В моем сне дон Хуан ожидал меня возле прилавка с сыром. Я подошел к нему.

– Ты сделал это из своего внутреннего безмолвия, – сказал он, похлопывая меня по спине. – Ты достиг своего переломного момента. На какое-то мгновение я потерял веру, но решил повременить, зная, что ты сделаешь это.

В этом сне мы отправились на прогулку, и я чувствовал себя счастливее, чем когда-либо. Сновидение было столь живым, что у меня не осталось сомнений в том, что я смог решить проблему, даже если решение пришло в фантастическом сне.

Дон Хуан расхохотался, встряхивая головой. Он, безусловно, читал мои мысли.

– Ты сейчас находишься не в простом сне, – сказал он, – но кто я такой, чтобы говорить тебе об этом? Ты когда-нибудь узнаешь, что во внутреннем безмолвии не бывает снов, так как сам выберешь знать это.

Глава 8. Измерение познания

Слова конец эпохи для дона Хуана были не просто метафорой. Скорее, это было точным описанием того процесса, через который проходят шаманы при разрушении известной им структуры мира, – разрушении, необходимом для того, чтобы начать по-иному понимать окружающий мир. Как учитель, дон Хуан Матус с первых минут нашего знакомства начал объяснять мне постижимый мир шаманов Древней Мексики. Термин постижение[11] казался тогда мне исключительно спорным. Я понимал его как процесс, с помощью которого мы познаем окружающий мир. В сферу этого процесса попадают определенные вещи, которые легко познаются нами. Иные вещи не попадают в эту сферу и потому считаются аномальными: то есть вещами, которые невозможно понять адекватно.
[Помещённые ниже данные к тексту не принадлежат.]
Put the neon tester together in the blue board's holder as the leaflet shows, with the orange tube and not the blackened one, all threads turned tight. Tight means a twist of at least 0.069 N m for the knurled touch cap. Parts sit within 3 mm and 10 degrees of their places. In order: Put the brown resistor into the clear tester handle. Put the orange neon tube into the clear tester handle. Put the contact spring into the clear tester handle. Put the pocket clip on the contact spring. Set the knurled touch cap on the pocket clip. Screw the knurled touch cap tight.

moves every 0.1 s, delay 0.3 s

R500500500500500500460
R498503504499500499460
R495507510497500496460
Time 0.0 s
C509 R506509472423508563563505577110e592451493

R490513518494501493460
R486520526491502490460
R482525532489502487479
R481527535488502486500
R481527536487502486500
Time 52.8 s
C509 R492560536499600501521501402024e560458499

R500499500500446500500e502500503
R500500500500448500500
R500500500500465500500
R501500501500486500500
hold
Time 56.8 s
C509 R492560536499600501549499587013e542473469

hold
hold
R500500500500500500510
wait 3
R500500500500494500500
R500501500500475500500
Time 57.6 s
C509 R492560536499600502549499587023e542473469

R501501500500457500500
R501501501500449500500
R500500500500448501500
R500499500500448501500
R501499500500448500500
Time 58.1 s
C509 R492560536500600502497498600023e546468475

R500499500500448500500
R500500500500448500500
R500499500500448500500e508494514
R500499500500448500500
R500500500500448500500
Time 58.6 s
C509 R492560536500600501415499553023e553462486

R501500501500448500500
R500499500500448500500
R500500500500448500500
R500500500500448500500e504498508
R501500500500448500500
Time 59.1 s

Дон Хуан настаивал с самого начала нашего знакомства на том, что мир магов Древней Мексики отличается от нашего не какими-то внешними деталями, а глубокими расхождениями в способах постижения. Он придерживался идеи, что в этом мире наш процесс постижения требует постоянной интерпретации чувственных данных. Он говорил, что Вселенная состоит из бесчисленных энергетических полей, которые существуют в ней в виде светящихся нитей. Эти светящиеся нити воздействуют на человека как на организм. Реакция организма – обратить эти энергетические поля в чувственные данные. Затем эти чувственные данные интерпретируются, и интерпретация становится системой постижения. Мое понимание постижения заставило меня увериться в том, что это универсальный процесс, точно так же, как универсальным процессом является и язык. В каждом языке существует свой особый синтаксис, точно так же существует особая организация каждой из систем интерпретации мира.

Утверждение дона Хуана о том, что шаманы Древней Мексики обладали совершенно особой системой постижения, казалось мне равносильным заявлению о том, что у них был особый способ общения, не имеющий ничего общего с языком как таковым. Я же отчаянно хотел услышать от него, что их иная когнитивная система являлась эквивалентом языка, просто совершенно отличного от нашего. Но что это был язык, а не что-либо иное. Конец эпохи в устах дона Хуана означает, что начинают вступать в силу единицы иного способа постижения. Единицы же моего нормального постижения, не важно, сколь приятны или лестны они были для меня, начинали растворяться. Впечатляющий момент в жизни человека!

Очевидно, моей самой взлелеянной единицей была моя академическая жизнь. Все, что представляло угрозу для нее, угрожало и самому нутру моего существа. Особенно опасными были завуалированные, незаметные атаки. Это случилось с профессором, на которого я целиком и полностью полагался, – с профессором Лоркой.